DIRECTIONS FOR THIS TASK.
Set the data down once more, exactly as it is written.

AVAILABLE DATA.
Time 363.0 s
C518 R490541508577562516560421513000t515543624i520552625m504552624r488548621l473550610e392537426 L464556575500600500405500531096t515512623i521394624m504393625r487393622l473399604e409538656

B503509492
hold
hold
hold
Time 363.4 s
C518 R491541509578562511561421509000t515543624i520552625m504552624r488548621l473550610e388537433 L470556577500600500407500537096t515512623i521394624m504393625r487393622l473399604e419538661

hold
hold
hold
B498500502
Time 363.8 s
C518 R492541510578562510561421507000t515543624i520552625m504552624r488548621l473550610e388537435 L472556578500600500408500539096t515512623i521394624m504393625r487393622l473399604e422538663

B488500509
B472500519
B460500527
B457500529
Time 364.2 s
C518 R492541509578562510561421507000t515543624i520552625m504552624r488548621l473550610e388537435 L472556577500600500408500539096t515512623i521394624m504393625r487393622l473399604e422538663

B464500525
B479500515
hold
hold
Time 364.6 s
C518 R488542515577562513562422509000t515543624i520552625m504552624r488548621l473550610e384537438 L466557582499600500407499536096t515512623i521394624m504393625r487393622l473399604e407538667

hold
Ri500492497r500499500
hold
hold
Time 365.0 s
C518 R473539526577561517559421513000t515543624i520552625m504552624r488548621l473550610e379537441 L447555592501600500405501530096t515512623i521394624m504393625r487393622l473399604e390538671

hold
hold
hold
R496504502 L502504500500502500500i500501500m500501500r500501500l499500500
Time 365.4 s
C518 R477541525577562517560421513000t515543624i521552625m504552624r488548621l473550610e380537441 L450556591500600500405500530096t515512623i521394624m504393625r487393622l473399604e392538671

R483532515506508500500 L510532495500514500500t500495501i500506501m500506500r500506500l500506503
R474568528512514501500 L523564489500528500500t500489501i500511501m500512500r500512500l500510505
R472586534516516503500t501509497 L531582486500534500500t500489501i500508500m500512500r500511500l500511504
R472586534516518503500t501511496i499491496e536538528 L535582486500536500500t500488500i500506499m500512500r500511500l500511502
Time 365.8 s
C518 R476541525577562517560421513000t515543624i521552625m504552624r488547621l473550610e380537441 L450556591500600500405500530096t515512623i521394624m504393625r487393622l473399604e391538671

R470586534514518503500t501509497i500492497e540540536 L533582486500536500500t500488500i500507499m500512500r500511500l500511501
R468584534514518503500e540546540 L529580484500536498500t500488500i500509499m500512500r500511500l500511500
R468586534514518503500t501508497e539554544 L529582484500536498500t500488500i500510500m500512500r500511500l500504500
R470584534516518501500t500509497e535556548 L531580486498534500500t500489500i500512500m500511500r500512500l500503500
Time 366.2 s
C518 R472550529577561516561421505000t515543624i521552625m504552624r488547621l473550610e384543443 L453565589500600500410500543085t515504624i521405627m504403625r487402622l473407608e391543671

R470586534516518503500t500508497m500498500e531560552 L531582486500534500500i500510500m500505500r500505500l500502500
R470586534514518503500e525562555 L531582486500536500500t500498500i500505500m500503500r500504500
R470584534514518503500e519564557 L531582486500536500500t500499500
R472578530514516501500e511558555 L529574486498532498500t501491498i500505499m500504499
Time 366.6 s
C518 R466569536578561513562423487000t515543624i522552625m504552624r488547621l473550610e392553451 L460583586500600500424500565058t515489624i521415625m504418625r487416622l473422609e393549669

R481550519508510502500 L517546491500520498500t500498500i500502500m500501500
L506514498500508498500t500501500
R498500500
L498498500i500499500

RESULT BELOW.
Time 363.0 s
C518 R490541508577562516560421513000t515543624i520552625m504552624r488548621l473550610e392537426 L464556575500600500405500531096t515512623i521394624m504393625r487393622l473399604e409538656

B503509492
hold
hold
hold
Time 363.4 s
C518 R491541509578562511561421509000t515543624i520552625m504552624r488548621l473550610e388537433 L470556577500600500407500537096t515512623i521394624m504393625r487393622l473399604e419538661

hold
hold
hold
B498500502
Time 363.8 s
C518 R492541510578562510561421507000t515543624i520552625m504552624r488548621l473550610e388537435 L472556578500600500408500539096t515512623i521394624m504393625r487393622l473399604e422538663

B488500509
B472500519
B460500527
B457500529
Time 364.2 s
C518 R492541509578562510561421507000t515543624i520552625m504552624r488548621l473550610e388537435 L472556577500600500408500539096t515512623i521394624m504393625r487393622l473399604e422538663

B464500525
B479500515
hold
hold
Time 364.6 s
C518 R488542515577562513562422509000t515543624i520552625m504552624r488548621l473550610e384537438 L466557582499600500407499536096t515512623i521394624m504393625r487393622l473399604e407538667

hold
Ri500492497r500499500
hold
hold
Time 365.0 s
C518 R473539526577561517559421513000t515543624i520552625m504552624r488548621l473550610e379537441 L447555592501600500405501530096t515512623i521394624m504393625r487393622l473399604e390538671

hold
hold
hold
R496504502 L502504500500502500500i500501500m500501500r500501500l499500500
Time 365.4 s
C518 R477541525577562517560421513000t515543624i521552625m504552624r488548621l473550610e380537441 L450556591500600500405500530096t515512623i521394624m504393625r487393622l473399604e392538671

R483532515506508500500 L510532495500514500500t500495501i500506501m500506500r500506500l500506503
R474568528512514501500 L523564489500528500500t500489501i500511501m500512500r500512500l500510505
R472586534516516503500t501509497 L531582486500534500500t500489501i500508500m500512500r500511500l500511504
R472586534516518503500t501511496i499491496e536538528 L535582486500536500500t500488500i500506499m500512500r500511500l500511502
Time 365.8 s
C518 R476541525577562517560421513000t515543624i521552625m504552624r488547621l473550610e380537441 L450556591500600500405500530096t515512623i521394624m504393625r487393622l473399604e391538671

R470586534514518503500t501509497i500492497e540540536 L533582486500536500500t500488500i500507499m500512500r500511500l500511501
R468584534514518503500e540546540 L529580484500536498500t500488500i500509499m500512500r500511500l500511500
R468586534514518503500t501508497e539554544 L529582484500536498500t500488500i500510500m500512500r500511500l500504500
R470584534516518501500t500509497e535556548 L531580486498534500500t500489500i500512500m500511500r500512500l500503500
Time 366.2 s
C518 R472550529577561516561421505000t515543624i521552625m504552624r488547621l473550610e384543443 L453565589500600500410500543085t515504624i521405627m504403625r487402622l473407608e391543671

R470586534516518503500t500508497m500498500e531560552 L531582486500534500500i500510500m500505500r500505500l500502500
R470586534514518503500e525562555 L531582486500536500500t500498500i500505500m500503500r500504500
R470584534514518503500e519564557 L531582486500536500500t500499500
R472578530514516501500e511558555 L529574486498532498500t501491498i500505499m500504499
Time 366.6 s
C518 R466569536578561513562423487000t515543624i522552625m504552624r488547621l473550610e392553451 L460583586500600500424500565058t515489624i521415625m504418625r487416622l473422609e393549669

R481550519508510502500 L517546491500520498500t500498500i500502500m500501500
L506514498500508498500t500501500
R498500500
L498498500i500499500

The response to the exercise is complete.